A giant Iron bar in Space!

Rhys Morris, from the School of Physics' Astrophysics group, is part of an international collaboration that have made an unexpected discovery of a massive bar of Iron crossing the Ring Nebula.

The bar’s length is roughly 500times the diameter of Pluto’s orbit around the Sun and, according to the team, the mass of iron atoms is comparable to the mass of Mars. The Ring Nebula, first spotted in 1779 in the northern constellation of Lyra by the French astronomer Charles Messier, is a colourful shell of gas thrown off by a star as it ends the nuclear fuel-burning phase of its life. Our own Sun will expel its outer layers in a similar way in a few billion years’ time.

The hot Iron cloud was discovered in observations obtained using a new instrument installed on the Isaac Newton Group’s 4.2-metre William Herschel Telescope (WHT) on the island of La Palma. The instrument is called the WHT Enhanced Area Velocity Explorer (WEAVE) and it allows images of the Nebula to be viewed at all wavelengths within the range of the instrument.

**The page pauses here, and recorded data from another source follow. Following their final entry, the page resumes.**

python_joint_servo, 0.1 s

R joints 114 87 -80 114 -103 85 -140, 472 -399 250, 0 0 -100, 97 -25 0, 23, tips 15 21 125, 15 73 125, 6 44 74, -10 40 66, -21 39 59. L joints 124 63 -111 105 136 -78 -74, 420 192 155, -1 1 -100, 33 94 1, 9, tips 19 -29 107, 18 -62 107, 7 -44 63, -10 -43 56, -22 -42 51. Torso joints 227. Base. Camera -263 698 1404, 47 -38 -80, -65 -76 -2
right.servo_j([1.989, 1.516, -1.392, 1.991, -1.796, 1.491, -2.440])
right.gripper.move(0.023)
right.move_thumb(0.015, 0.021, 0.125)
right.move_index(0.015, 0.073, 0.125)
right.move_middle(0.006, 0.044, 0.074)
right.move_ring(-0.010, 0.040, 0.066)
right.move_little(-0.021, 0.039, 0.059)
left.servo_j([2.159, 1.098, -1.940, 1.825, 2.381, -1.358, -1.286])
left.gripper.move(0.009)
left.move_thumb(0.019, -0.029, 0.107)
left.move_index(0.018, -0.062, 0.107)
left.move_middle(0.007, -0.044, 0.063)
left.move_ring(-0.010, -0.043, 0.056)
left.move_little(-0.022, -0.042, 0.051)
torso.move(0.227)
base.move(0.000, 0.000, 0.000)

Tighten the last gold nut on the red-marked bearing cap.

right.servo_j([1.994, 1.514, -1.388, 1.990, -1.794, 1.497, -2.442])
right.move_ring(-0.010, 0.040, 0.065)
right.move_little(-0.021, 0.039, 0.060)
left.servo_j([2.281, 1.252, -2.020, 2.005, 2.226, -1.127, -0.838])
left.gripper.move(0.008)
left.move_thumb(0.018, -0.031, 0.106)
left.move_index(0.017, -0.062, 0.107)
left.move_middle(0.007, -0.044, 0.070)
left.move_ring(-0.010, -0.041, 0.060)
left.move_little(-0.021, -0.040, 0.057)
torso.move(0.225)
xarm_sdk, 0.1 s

Lead author Dr Roger Wesson, based jointly at UCL’s Department of Physics & Astronomy and Cardiff University, said: “Even though the Ring Nebula has been studied using many different telescopes and instruments, WEAVE has allowed us to observe it in anew way, providing so much more detail than before."

By scrolling through the images, the image at 4227 Angstroms, which is associated with four times ionized Iron atoms [Fe V], stood out as being completely different to the distribution of other elements, see Figure 2. The origin of the Iron bar is a mystery, and the team is requesting further observations at higher resolution to try and shed some light on the origin of this feature for a future paper. The discovery paper is published in the Monthly Notices of the Royal Astronomical Society on Friday 16th Jan as 'WEAVE imaging spectroscopy of NGC 6720: an iron bar in the Ring' by Wesson et al.